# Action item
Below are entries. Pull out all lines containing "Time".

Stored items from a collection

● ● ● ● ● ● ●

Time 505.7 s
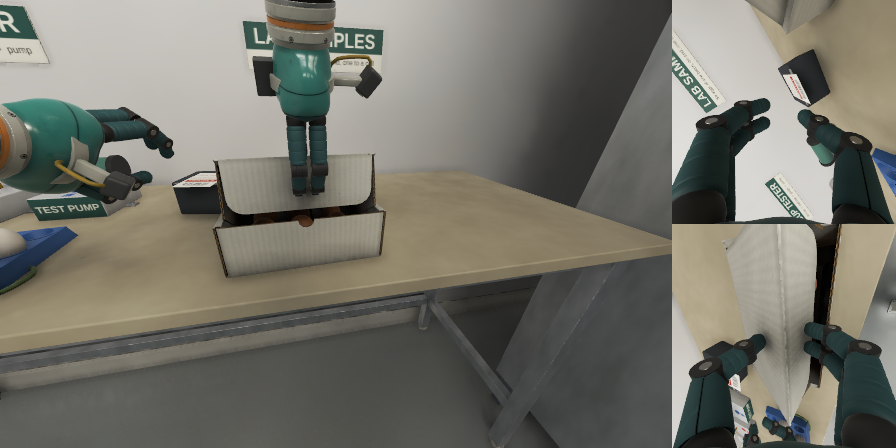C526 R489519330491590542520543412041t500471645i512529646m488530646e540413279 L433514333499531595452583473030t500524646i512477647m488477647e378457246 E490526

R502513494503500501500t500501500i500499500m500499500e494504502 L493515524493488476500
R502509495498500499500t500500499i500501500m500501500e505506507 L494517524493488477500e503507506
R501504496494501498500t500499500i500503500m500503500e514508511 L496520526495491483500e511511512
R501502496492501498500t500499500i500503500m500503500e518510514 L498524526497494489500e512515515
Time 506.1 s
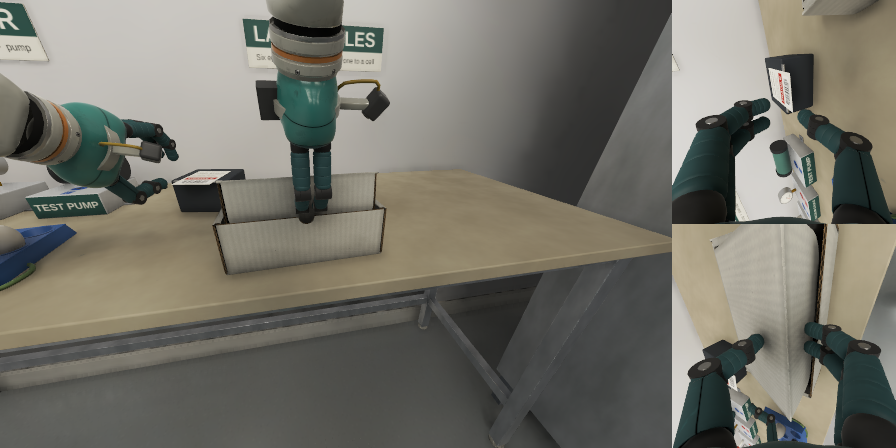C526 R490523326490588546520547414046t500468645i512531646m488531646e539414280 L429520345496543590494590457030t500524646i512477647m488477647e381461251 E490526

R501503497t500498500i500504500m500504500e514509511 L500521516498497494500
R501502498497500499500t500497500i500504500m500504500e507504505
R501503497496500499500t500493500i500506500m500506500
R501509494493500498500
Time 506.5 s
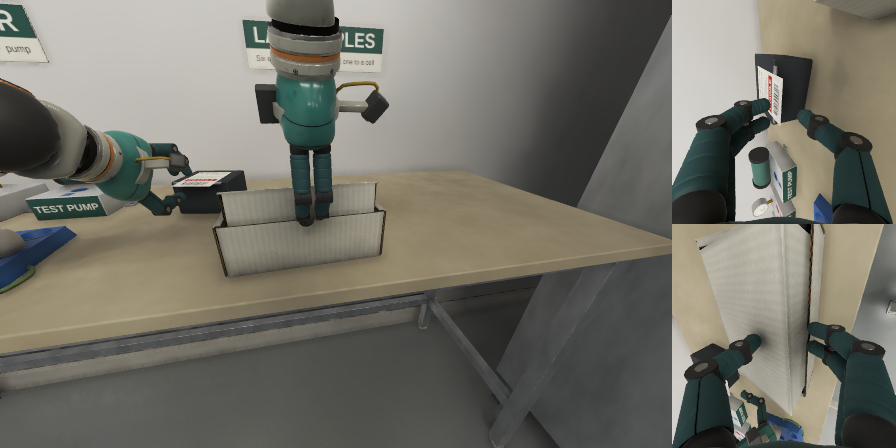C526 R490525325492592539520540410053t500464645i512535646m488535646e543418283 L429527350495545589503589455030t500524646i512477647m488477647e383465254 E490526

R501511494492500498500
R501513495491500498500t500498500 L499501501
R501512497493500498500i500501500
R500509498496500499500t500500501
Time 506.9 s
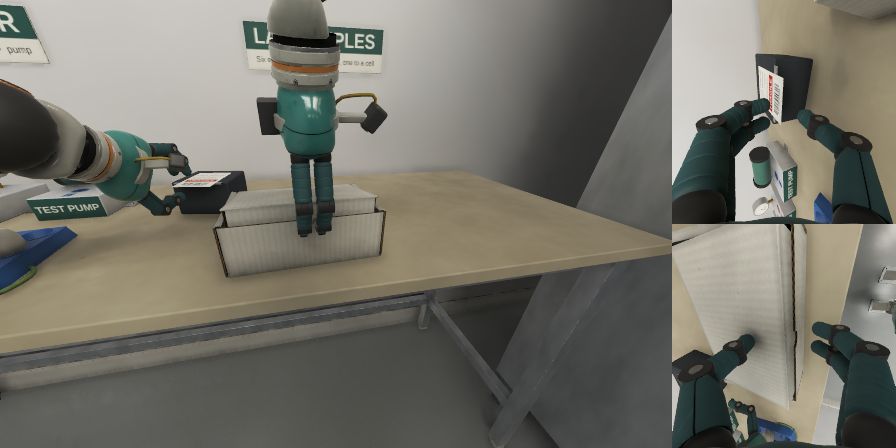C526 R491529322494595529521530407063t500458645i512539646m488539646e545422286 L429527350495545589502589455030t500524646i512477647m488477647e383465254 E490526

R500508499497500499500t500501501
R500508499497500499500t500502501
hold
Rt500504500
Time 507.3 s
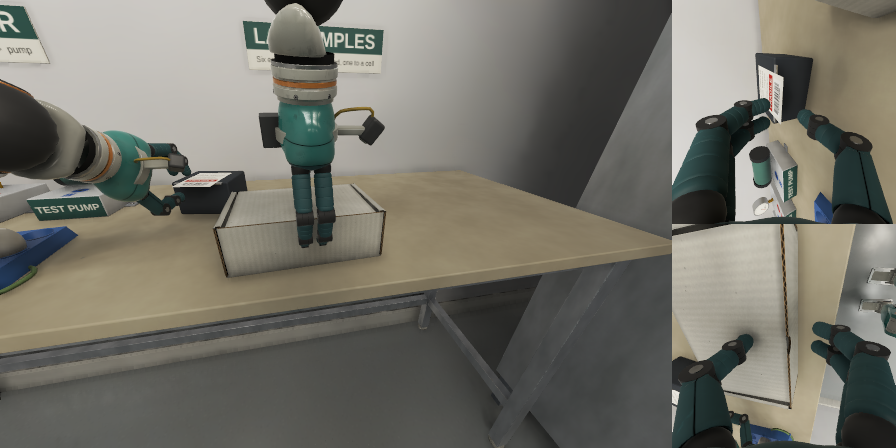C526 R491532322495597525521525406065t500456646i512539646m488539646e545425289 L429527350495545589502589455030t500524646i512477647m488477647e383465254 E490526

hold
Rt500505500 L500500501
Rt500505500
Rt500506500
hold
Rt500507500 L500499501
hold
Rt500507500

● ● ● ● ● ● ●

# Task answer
Time 505.7 s
Time 506.1 s
Time 506.5 s
Time 506.9 s
Time 507.3 s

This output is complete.